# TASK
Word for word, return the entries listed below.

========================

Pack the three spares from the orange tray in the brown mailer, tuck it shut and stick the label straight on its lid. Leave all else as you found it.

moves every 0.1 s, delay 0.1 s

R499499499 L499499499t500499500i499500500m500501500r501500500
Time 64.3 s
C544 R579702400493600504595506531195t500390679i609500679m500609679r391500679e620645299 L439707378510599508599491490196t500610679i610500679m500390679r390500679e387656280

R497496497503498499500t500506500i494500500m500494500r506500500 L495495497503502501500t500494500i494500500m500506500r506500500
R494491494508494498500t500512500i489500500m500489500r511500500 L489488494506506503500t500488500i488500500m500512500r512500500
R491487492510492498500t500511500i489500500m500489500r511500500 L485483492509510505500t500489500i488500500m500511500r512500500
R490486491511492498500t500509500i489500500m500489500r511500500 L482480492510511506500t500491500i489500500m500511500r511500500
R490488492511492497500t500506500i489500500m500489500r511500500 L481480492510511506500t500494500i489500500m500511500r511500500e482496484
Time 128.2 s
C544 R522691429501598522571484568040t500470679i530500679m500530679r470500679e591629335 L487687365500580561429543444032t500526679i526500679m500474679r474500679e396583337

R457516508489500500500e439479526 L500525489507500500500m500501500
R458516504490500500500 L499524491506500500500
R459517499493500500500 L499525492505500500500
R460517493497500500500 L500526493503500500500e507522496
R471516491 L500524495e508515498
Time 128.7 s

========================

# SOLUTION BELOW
Pack the three spares from the orange tray in the brown mailer, tuck it shut and stick the label straight on its lid. Leave all else as you found it.

moves every 0.1 s, delay 0.1 s

R499499499 L499499499t500499500i499500500m500501500r501500500
Time 64.3 s
C544 R579702400493600504595506531195t500390679i609500679m500609679r391500679e620645299 L439707378510599508599491490196t500610679i610500679m500390679r390500679e387656280

R497496497503498499500t500506500i494500500m500494500r506500500 L495495497503502501500t500494500i494500500m500506500r506500500
R494491494508494498500t500512500i489500500m500489500r511500500 L489488494506506503500t500488500i488500500m500512500r512500500
R491487492510492498500t500511500i489500500m500489500r511500500 L485483492509510505500t500489500i488500500m500511500r512500500
R490486491511492498500t500509500i489500500m500489500r511500500 L482480492510511506500t500491500i489500500m500511500r511500500
R490488492511492497500t500506500i489500500m500489500r511500500 L481480492510511506500t500494500i489500500m500511500r511500500e482496484
Time 128.2 s
C544 R522691429501598522571484568040t500470679i530500679m500530679r470500679e591629335 L487687365500580561429543444032t500526679i526500679m500474679r474500679e396583337

R457516508489500500500e439479526 L500525489507500500500m500501500
R458516504490500500500 L499524491506500500500
R459517499493500500500 L499525492505500500500
R460517493497500500500 L500526493503500500500e507522496
R471516491 L500524495e508515498
Time 128.7 s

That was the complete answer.